Meeting one can be done in conference room 1 form 0 - 30.
Meeting two can be done in conference room 2 form 5 - 10.
Meeting one can be done in conference room 2 form 15 - 20 as it is free in this interval.

Explanation 2:

Meeting one can be done in conference room 1 from 1 - 18.
Meeting five can be done in conference room 2 from 2 - 11.
Meeting four can be done in conference room 3 from 4 - 15.
Meeting six can be done in conference room 4 from 5 - 13.
Meeting three can be done in conference room 2 from 15 - 29 as it is free in this interval.
Meeting two can be done in conference room 4 from 18 - 23 as it is free in this interval.

Solution:

The idea is to consider all events in sorted order.
Once the events are in sorted order, trace the number of meetings at any time keeping track of meetings that have started, but not ended.

Solution 1: Use min heap to store the meeting rooms end time.
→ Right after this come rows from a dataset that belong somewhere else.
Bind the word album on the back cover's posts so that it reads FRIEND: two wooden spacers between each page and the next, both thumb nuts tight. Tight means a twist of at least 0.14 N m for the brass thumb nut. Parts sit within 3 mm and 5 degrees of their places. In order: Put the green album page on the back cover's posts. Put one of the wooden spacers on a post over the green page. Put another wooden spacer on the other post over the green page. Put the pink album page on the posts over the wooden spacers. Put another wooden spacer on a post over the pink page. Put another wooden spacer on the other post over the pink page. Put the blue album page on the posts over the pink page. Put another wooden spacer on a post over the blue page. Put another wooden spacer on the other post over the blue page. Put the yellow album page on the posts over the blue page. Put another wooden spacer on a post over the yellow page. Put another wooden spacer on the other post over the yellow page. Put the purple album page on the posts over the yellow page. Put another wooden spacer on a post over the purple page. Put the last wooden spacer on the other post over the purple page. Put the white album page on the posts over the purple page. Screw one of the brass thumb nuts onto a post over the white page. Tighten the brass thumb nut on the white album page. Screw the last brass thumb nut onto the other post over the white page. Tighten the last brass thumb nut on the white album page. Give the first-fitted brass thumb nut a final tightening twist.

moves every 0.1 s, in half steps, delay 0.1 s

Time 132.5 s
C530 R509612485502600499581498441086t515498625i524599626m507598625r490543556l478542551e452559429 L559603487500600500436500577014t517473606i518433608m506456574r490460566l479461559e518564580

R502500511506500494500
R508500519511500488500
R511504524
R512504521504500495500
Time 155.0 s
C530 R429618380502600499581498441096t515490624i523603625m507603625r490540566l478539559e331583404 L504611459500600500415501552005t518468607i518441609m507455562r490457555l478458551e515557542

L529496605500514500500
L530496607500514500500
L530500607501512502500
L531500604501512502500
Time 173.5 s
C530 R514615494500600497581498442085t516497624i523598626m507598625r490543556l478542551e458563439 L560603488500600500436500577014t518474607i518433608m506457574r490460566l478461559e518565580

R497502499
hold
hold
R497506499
If new meeting start time is greater or equal than least element, update it.
If not, open a new meeting room. Report the min heap size at the end.
Time Complexity : O(NlogN).

Solution 2: Two sorted array of start time and end time. Two pointers to iterator start array and end array. Iterate the time line, the current time active meeting is num of start minus num of end.
Since need sort, still O(nlogn) solution, but fast than solution 1.